Rodolfo Carmona
Militante socialista
Cuánto me hubiera gustado decirle a Ingrid Bergman aquello de «Siempre nos quedará París». O decir socarronamente como Clark Gable en Mogambo «¿Quiere usted que lo olvide?» al preguntarle la edad al personaje interpretado por Grace Kelly. Lo hubiera dado todo por ser John Wayne en la última escena de Centauros del desierto y, fuera todas las caretas, ser Danny Zuko besando a Sandy Olsson en Grease.
Los clásicos del cine tienen una capacidad de seducción innegable, son capaces de elevar nuestros anhelos por encima de los rigores de las rutinas cotidianas y llevarlos al lugar donde los sueños son posibles. Como aquellas fantasías que en un cine de verano de los de antaño compartíamos junto al primer amor y los púberes besos fruto del deseo y la inocencia. ¡Ah! ¡El deseo y la inocencia! Supongo que lo entenderán, pero no llega a tan altas cotas nuestro aprendiz de Chapaprieta…
Leer al señor Albadalejo rebaja un tanto la seducción, he querido ser generoso, y tiene mucha menos épica que los grandes mitos del séptimo arte.
Y sin embargo, las consecuencias de vivir en el pasado sin terminar de aceptar la pérdida del gobierno municipal, aferrándose como un náufrago al madero a la deriva de una moción de censura que nunca acaba de llegar, sin darse cuenta de que el viento sopló sobre Tara y el partido popular de Torrevieja, le confiere un aire «Fin de siècle», como un personaje de Lampedusa en El Gatopardo que me resulta interesante desde un punto de vista sociológico. Lo achaco, más que a su bonhomía, a la deformación profesional. Daños colaterales de mi actual paso por la Facultad de Sociología.
Leer a Joaquín Albaladejo, decía, no deja de producirme un profundo desasosiego, como escuchar a Falete por habaneras, como un «palomas pá tós» desabrido e insincero, sobretodo impostado. Porque tanta mala hostia no puede ser verdadera.
Un desasosiego que solo me lo alivia el helado Tutii Frutii y ver una vez más los ojos insondables y violetas de Elizabeth Taylor en Gigantes.

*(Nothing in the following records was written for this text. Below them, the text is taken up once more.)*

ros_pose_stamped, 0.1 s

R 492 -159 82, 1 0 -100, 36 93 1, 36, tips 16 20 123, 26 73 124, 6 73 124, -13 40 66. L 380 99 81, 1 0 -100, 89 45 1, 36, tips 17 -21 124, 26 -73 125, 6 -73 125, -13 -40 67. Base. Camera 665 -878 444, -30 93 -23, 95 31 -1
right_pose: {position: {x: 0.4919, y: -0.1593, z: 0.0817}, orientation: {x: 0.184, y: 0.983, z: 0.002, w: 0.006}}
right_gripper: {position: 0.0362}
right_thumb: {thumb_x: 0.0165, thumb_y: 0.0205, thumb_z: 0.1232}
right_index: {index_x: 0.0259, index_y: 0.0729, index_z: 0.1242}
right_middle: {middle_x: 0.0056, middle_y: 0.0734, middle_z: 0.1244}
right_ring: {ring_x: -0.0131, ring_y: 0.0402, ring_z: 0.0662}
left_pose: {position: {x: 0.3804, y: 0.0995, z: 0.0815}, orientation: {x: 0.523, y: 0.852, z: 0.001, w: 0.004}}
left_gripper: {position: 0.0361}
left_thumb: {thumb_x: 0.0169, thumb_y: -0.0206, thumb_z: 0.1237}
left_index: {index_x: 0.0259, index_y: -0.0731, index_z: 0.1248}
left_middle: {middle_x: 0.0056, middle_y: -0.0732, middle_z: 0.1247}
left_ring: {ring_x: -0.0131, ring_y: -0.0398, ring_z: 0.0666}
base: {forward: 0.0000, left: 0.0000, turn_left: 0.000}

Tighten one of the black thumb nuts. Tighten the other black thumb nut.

Y no dejo de reconocerle cierta habilidad a la hora de juntar letras. Sería un magnífico escritor de necrológicas o esquelas en diarios de tirada nacional, pero lo cierto es que en su mejor versión no supera nunca la charlotada repetitiva de tópicos felizmente sobrepasados. Y en algunos casos se queda en lo que por estos lares definimos con acierto «tontás y cagás», en lo que a análisis político se refiere.
Es, para explicarme mejor, como ver a Bogart en pantalla grande enfundado en un esmoquin blanco y en chanclas color amarillo fluorescente. Se nos rompería el mito. Pues eso. Lo cierto es que el cuento político de Joaquín Albadalejo y del PP hace mucho tiempo que se nos rompió entre el cemento y los ladrillos de la burbuja inmobiliaria y las cartas de amor a un preso que nunca se fue del todo.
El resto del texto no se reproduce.